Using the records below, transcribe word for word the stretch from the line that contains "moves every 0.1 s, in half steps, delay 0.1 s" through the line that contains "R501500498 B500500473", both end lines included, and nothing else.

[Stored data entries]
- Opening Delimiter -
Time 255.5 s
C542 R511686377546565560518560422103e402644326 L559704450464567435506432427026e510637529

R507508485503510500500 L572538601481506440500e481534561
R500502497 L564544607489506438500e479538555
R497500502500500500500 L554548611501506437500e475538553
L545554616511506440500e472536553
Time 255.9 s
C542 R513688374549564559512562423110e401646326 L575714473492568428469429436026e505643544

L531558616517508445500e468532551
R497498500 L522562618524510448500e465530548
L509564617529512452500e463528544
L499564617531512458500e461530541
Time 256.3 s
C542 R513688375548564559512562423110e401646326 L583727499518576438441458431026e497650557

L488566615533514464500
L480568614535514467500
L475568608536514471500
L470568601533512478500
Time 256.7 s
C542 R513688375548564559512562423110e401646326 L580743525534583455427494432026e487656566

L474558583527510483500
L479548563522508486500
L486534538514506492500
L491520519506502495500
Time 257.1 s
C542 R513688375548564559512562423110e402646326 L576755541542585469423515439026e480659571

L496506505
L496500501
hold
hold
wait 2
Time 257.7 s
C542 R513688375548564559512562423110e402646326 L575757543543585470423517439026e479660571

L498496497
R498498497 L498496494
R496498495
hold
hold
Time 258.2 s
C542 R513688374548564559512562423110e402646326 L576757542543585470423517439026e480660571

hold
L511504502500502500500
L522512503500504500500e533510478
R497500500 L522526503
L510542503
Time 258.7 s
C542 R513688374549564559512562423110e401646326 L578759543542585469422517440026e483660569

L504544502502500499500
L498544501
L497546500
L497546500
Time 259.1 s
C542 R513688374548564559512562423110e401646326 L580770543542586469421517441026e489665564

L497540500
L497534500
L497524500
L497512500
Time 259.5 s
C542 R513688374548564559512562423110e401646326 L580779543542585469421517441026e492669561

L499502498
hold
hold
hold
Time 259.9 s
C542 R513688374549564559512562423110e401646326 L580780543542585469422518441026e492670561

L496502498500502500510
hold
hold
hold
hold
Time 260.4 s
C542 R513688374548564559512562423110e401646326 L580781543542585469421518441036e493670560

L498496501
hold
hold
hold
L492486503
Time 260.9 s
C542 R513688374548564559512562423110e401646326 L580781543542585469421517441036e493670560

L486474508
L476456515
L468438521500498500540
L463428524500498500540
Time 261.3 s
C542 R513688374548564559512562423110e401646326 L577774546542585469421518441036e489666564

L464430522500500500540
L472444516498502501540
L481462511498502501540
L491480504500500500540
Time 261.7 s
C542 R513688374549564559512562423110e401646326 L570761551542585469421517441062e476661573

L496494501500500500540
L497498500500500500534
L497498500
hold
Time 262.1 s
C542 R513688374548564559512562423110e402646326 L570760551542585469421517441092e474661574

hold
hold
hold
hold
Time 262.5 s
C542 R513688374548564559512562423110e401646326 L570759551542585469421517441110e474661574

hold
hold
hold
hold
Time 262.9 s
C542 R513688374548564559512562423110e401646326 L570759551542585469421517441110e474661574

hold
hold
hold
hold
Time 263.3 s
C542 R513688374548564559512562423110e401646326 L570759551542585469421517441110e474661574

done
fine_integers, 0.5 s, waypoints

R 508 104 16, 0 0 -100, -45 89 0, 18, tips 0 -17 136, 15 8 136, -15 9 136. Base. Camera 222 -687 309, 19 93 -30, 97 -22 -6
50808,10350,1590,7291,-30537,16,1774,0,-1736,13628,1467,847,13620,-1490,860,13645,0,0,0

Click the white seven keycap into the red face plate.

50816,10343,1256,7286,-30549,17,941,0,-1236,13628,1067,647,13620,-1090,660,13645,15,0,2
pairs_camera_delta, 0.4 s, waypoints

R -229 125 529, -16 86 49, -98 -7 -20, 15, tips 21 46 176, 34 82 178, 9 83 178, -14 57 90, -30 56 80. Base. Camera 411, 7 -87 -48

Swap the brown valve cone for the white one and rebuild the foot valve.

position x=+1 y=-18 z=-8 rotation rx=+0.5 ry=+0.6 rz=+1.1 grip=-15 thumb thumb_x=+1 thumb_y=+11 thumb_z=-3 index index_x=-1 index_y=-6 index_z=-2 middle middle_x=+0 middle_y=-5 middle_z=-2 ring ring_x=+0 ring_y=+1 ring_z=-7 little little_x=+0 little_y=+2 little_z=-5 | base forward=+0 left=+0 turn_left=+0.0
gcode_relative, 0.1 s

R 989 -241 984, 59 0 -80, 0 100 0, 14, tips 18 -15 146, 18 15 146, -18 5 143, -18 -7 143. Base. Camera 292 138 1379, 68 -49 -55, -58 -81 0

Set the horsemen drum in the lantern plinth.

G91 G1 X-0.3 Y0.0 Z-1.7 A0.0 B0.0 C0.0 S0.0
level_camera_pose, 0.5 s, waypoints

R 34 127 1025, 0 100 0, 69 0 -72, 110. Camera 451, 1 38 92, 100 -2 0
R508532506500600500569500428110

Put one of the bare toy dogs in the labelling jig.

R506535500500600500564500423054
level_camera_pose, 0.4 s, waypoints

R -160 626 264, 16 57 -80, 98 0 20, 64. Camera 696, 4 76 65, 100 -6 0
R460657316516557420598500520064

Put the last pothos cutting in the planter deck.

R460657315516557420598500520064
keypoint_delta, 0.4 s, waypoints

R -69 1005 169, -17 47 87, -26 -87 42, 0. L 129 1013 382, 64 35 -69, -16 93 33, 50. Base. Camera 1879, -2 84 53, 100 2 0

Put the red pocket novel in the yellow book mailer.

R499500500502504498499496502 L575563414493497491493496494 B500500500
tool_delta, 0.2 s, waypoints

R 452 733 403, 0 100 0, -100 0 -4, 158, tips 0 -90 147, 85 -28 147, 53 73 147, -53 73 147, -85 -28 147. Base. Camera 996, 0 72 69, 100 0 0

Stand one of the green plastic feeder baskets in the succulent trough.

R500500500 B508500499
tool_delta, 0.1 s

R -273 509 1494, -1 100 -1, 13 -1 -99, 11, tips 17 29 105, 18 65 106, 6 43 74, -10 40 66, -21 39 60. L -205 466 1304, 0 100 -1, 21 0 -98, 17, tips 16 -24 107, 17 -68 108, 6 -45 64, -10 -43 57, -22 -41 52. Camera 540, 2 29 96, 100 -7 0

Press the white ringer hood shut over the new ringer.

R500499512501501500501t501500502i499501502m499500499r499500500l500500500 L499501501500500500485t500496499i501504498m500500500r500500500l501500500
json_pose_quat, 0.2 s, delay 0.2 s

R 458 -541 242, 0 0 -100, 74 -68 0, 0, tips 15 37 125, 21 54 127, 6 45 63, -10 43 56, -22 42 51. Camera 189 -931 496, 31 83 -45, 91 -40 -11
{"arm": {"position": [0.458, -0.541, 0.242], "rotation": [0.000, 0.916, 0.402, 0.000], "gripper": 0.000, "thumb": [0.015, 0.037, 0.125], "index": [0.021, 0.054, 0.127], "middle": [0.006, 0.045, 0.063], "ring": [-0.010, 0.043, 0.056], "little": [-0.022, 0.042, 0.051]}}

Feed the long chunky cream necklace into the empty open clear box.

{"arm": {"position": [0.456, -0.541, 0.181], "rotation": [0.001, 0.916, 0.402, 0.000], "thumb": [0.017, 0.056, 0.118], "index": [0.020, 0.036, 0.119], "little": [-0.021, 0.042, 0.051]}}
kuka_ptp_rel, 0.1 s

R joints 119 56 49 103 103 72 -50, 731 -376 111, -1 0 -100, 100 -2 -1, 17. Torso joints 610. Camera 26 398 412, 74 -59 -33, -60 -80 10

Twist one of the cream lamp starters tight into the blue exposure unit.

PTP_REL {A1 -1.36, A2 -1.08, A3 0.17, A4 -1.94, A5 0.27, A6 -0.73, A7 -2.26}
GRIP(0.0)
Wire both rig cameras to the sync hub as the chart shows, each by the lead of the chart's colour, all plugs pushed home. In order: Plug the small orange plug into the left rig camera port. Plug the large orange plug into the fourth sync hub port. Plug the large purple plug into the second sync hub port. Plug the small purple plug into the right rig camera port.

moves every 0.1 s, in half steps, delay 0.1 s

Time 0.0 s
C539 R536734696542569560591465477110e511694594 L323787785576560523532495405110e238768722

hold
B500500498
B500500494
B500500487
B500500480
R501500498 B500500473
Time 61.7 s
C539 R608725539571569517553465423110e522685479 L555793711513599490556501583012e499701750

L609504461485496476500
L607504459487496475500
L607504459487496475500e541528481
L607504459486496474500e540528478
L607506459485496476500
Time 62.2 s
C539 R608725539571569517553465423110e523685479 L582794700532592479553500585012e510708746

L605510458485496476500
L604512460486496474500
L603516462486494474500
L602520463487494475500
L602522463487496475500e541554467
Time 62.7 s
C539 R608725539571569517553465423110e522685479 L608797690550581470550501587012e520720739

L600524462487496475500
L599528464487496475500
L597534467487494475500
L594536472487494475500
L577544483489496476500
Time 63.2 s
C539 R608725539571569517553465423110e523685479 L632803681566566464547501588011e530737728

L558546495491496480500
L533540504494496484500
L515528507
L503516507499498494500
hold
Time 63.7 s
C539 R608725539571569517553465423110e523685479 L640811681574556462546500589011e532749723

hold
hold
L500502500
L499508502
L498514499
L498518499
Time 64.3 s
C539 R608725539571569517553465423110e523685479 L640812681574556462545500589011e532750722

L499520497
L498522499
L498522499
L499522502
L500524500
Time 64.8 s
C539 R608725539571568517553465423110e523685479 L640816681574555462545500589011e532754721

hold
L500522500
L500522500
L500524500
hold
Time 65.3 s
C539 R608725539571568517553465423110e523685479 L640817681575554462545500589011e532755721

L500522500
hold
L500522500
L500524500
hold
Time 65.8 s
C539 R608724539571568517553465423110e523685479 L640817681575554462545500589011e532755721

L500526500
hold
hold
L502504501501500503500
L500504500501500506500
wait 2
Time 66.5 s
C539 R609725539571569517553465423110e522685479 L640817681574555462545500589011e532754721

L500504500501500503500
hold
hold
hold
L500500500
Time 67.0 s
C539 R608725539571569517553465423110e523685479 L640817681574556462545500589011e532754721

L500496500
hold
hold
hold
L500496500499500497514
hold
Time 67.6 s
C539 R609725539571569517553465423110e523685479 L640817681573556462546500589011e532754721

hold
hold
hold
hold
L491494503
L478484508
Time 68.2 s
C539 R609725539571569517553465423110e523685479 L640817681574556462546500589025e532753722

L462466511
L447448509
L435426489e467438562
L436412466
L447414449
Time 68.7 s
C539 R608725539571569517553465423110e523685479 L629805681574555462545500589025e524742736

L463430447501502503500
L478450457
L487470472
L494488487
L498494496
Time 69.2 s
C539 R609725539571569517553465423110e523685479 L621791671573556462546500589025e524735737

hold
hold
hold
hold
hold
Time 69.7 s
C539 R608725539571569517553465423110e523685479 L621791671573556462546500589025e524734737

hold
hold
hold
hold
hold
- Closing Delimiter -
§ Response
moves every 0.1 s, in half steps, delay 0.1 s

Time 0.0 s
C539 R536734696542569560591465477110e511694594 L323787785576560523532495405110e238768722

hold
B500500498
B500500494
B500500487
B500500480
R501500498 B500500473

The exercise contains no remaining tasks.